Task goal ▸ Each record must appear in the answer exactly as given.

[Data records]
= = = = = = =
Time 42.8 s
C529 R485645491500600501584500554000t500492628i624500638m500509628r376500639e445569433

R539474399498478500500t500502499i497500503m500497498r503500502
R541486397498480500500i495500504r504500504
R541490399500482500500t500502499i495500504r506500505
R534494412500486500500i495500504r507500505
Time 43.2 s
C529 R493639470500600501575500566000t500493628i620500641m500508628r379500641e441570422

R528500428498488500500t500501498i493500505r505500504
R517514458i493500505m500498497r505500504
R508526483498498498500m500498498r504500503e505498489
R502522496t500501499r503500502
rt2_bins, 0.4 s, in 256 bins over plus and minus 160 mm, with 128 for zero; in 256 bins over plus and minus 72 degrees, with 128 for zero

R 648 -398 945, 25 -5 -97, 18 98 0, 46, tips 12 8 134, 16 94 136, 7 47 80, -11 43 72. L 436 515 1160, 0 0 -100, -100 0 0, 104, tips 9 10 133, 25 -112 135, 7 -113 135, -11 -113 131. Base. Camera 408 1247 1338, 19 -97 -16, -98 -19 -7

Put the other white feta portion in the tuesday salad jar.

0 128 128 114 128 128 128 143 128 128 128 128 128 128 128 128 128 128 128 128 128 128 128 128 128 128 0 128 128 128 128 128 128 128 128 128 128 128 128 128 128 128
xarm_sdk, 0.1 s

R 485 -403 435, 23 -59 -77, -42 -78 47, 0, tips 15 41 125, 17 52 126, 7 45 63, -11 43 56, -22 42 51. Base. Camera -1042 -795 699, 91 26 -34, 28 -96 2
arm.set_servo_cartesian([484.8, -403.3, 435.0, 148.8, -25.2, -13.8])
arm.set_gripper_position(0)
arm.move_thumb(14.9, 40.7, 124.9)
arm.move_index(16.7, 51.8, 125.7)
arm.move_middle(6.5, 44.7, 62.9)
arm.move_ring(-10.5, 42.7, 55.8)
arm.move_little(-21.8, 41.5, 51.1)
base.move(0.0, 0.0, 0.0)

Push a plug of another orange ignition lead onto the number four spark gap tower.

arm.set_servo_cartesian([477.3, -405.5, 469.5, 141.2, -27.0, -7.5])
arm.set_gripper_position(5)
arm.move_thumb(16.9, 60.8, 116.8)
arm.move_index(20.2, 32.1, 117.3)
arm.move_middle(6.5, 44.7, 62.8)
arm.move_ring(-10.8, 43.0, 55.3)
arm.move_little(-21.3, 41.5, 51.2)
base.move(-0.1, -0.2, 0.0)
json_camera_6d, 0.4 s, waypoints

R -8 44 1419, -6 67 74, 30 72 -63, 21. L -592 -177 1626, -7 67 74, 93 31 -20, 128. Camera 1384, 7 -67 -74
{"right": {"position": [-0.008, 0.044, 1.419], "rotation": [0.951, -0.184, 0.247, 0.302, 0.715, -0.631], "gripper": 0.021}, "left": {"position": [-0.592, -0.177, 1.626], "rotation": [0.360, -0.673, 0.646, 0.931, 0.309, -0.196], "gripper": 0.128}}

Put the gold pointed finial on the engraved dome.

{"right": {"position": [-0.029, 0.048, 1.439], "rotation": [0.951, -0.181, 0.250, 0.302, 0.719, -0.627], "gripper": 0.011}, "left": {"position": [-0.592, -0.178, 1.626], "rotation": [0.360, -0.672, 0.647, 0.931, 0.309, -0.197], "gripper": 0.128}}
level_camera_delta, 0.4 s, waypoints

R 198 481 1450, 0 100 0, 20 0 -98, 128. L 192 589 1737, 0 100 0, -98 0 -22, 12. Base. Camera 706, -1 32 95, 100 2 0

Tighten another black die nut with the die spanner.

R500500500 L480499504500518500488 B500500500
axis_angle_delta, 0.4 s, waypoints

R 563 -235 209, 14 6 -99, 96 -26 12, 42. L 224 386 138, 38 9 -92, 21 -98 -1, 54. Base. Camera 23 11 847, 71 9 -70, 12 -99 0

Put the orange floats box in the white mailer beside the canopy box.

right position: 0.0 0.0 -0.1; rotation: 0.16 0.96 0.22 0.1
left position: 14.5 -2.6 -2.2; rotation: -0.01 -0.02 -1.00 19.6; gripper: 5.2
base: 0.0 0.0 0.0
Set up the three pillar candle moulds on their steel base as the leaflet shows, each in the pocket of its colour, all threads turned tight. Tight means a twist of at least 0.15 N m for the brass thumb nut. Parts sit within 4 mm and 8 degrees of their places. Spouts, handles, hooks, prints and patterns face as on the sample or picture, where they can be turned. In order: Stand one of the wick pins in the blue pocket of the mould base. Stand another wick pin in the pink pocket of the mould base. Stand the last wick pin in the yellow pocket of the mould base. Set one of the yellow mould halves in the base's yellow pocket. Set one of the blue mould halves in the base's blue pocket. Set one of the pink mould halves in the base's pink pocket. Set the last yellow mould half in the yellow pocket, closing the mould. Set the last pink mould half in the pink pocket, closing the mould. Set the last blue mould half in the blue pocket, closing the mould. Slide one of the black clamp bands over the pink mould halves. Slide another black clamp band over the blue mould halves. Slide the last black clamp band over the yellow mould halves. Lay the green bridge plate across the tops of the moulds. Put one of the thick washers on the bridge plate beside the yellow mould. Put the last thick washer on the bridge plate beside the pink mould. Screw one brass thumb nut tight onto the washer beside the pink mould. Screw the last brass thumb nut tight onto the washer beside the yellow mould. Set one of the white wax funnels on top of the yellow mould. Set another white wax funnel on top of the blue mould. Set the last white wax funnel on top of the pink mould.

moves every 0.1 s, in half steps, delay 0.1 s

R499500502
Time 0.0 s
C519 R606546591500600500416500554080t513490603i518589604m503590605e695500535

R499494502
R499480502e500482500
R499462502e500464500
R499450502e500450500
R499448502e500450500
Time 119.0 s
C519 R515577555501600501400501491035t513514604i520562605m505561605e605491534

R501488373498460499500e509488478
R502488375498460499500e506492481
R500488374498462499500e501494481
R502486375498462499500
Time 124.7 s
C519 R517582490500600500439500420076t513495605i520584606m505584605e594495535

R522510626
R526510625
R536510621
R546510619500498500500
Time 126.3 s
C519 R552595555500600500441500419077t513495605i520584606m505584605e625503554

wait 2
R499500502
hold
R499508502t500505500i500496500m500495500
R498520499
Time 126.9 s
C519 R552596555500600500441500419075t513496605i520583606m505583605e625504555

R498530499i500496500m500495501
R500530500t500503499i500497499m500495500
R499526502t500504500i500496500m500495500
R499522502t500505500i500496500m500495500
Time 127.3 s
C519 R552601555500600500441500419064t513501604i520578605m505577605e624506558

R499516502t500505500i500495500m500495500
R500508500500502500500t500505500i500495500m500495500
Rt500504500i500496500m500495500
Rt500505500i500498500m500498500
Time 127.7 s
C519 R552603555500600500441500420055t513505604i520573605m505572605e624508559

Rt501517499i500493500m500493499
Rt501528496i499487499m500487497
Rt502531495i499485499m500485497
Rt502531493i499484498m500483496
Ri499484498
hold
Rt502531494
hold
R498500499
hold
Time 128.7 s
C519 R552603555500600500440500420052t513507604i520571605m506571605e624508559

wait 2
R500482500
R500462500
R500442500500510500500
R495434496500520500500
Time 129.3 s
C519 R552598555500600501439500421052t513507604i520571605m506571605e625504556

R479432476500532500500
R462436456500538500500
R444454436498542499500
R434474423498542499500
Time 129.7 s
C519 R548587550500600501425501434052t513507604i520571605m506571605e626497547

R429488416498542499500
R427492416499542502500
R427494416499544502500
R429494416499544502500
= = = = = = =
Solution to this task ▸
Time 42.8 s
C529 R485645491500600501584500554000t500492628i624500638m500509628r376500639e445569433

R539474399498478500500t500502499i497500503m500497498r503500502
R541486397498480500500i495500504r504500504
R541490399500482500500t500502499i495500504r506500505
R534494412500486500500i495500504r507500505
Time 43.2 s
C529 R493639470500600501575500566000t500493628i620500641m500508628r379500641e441570422

R528500428498488500500t500501498i493500505r505500504
R517514458i493500505m500498497r505500504
R508526483498498498500m500498498r504500503e505498489
R502522496t500501499r503500502
rt2_bins, 0.4 s, in 256 bins over plus and minus 160 mm, with 128 for zero; in 256 bins over plus and minus 72 degrees, with 128 for zero

R 648 -398 945, 25 -5 -97, 18 98 0, 46, tips 12 8 134, 16 94 136, 7 47 80, -11 43 72. L 436 515 1160, 0 0 -100, -100 0 0, 104, tips 9 10 133, 25 -112 135, 7 -113 135, -11 -113 131. Base. Camera 408 1247 1338, 19 -97 -16, -98 -19 -7

Put the other white feta portion in the tuesday salad jar.

0 128 128 114 128 128 128 143 128 128 128 128 128 128 128 128 128 128 128 128 128 128 128 128 128 128 0 128 128 128 128 128 128 128 128 128 128 128 128 128 128 128
xarm_sdk, 0.1 s

R 485 -403 435, 23 -59 -77, -42 -78 47, 0, tips 15 41 125, 17 52 126, 7 45 63, -11 43 56, -22 42 51. Base. Camera -1042 -795 699, 91 26 -34, 28 -96 2
arm.set_servo_cartesian([484.8, -403.3, 435.0, 148.8, -25.2, -13.8])
arm.set_gripper_position(0)
arm.move_thumb(14.9, 40.7, 124.9)
arm.move_index(16.7, 51.8, 125.7)
arm.move_middle(6.5, 44.7, 62.9)
arm.move_ring(-10.5, 42.7, 55.8)
arm.move_little(-21.8, 41.5, 51.1)
base.move(0.0, 0.0, 0.0)

Push a plug of another orange ignition lead onto the number four spark gap tower.

arm.set_servo_cartesian([477.3, -405.5, 469.5, 141.2, -27.0, -7.5])
arm.set_gripper_position(5)
arm.move_thumb(16.9, 60.8, 116.8)
arm.move_index(20.2, 32.1, 117.3)
arm.move_middle(6.5, 44.7, 62.8)
arm.move_ring(-10.8, 43.0, 55.3)
arm.move_little(-21.3, 41.5, 51.2)
base.move(-0.1, -0.2, 0.0)
json_camera_6d, 0.4 s, waypoints

R -8 44 1419, -6 67 74, 30 72 -63, 21. L -592 -177 1626, -7 67 74, 93 31 -20, 128. Camera 1384, 7 -67 -74
{"right": {"position": [-0.008, 0.044, 1.419], "rotation": [0.951, -0.184, 0.247, 0.302, 0.715, -0.631], "gripper": 0.021}, "left": {"position": [-0.592, -0.177, 1.626], "rotation": [0.360, -0.673, 0.646, 0.931, 0.309, -0.196], "gripper": 0.128}}

Put the gold pointed finial on the engraved dome.

{"right": {"position": [-0.029, 0.048, 1.439], "rotation": [0.951, -0.181, 0.250, 0.302, 0.719, -0.627], "gripper": 0.011}, "left": {"position": [-0.592, -0.178, 1.626], "rotation": [0.360, -0.672, 0.647, 0.931, 0.309, -0.197], "gripper": 0.128}}
level_camera_delta, 0.4 s, waypoints

R 198 481 1450, 0 100 0, 20 0 -98, 128. L 192 589 1737, 0 100 0, -98 0 -22, 12. Base. Camera 706, -1 32 95, 100 2 0

Tighten another black die nut with the die spanner.

R500500500 L480499504500518500488 B500500500
axis_angle_delta, 0.4 s, waypoints

R 563 -235 209, 14 6 -99, 96 -26 12, 42. L 224 386 138, 38 9 -92, 21 -98 -1, 54. Base. Camera 23 11 847, 71 9 -70, 12 -99 0

Put the orange floats box in the white mailer beside the canopy box.

right position: 0.0 0.0 -0.1; rotation: 0.16 0.96 0.22 0.1
left position: 14.5 -2.6 -2.2; rotation: -0.01 -0.02 -1.00 19.6; gripper: 5.2
base: 0.0 0.0 0.0
Set up the three pillar candle moulds on their steel base as the leaflet shows, each in the pocket of its colour, all threads turned tight. Tight means a twist of at least 0.15 N m for the brass thumb nut. Parts sit within 4 mm and 8 degrees of their places. Spouts, handles, hooks, prints and patterns face as on the sample or picture, where they can be turned. In order: Stand one of the wick pins in the blue pocket of the mould base. Stand another wick pin in the pink pocket of the mould base. Stand the last wick pin in the yellow pocket of the mould base. Set one of the yellow mould halves in the base's yellow pocket. Set one of the blue mould halves in the base's blue pocket. Set one of the pink mould halves in the base's pink pocket. Set the last yellow mould half in the yellow pocket, closing the mould. Set the last pink mould half in the pink pocket, closing the mould. Set the last blue mould half in the blue pocket, closing the mould. Slide one of the black clamp bands over the pink mould halves. Slide another black clamp band over the blue mould halves. Slide the last black clamp band over the yellow mould halves. Lay the green bridge plate across the tops of the moulds. Put one of the thick washers on the bridge plate beside the yellow mould. Put the last thick washer on the bridge plate beside the pink mould. Screw one brass thumb nut tight onto the washer beside the pink mould. Screw the last brass thumb nut tight onto the washer beside the yellow mould. Set one of the white wax funnels on top of the yellow mould. Set another white wax funnel on top of the blue mould. Set the last white wax funnel on top of the pink mould.

moves every 0.1 s, in half steps, delay 0.1 s

R499500502
Time 0.0 s
C519 R606546591500600500416500554080t513490603i518589604m503590605e695500535

R499494502
R499480502e500482500
R499462502e500464500
R499450502e500450500
R499448502e500450500
Time 119.0 s
C519 R515577555501600501400501491035t513514604i520562605m505561605e605491534

R501488373498460499500e509488478
R502488375498460499500e506492481
R500488374498462499500e501494481
R502486375498462499500
Time 124.7 s
C519 R517582490500600500439500420076t513495605i520584606m505584605e594495535

R522510626
R526510625
R536510621
R546510619500498500500
Time 126.3 s
C519 R552595555500600500441500419077t513495605i520584606m505584605e625503554

wait 2
R499500502
hold
R499508502t500505500i500496500m500495500
R498520499
Time 126.9 s
C519 R552596555500600500441500419075t513496605i520583606m505583605e625504555

R498530499i500496500m500495501
R500530500t500503499i500497499m500495500
R499526502t500504500i500496500m500495500
R499522502t500505500i500496500m500495500
Time 127.3 s
C519 R552601555500600500441500419064t513501604i520578605m505577605e624506558

R499516502t500505500i500495500m500495500
R500508500500502500500t500505500i500495500m500495500
Rt500504500i500496500m500495500
Rt500505500i500498500m500498500
Time 127.7 s
C519 R552603555500600500441500420055t513505604i520573605m505572605e624508559

Rt501517499i500493500m500493499
Rt501528496i499487499m500487497
Rt502531495i499485499m500485497
Rt502531493i499484498m500483496
Ri499484498
hold
Rt502531494
hold
R498500499
hold
Time 128.7 s
C519 R552603555500600500440500420052t513507604i520571605m506571605e624508559

wait 2
R500482500
R500462500
R500442500500510500500
R495434496500520500500
Time 129.3 s
C519 R552598555500600501439500421052t513507604i520571605m506571605e625504556

R479432476500532500500
R462436456500538500500
R444454436498542499500
R434474423498542499500
Time 129.7 s
C519 R548587550500600501425501434052t513507604i520571605m506571605e626497547

R429488416498542499500
R427492416499542502500
R427494416499544502500
R429494416499544502500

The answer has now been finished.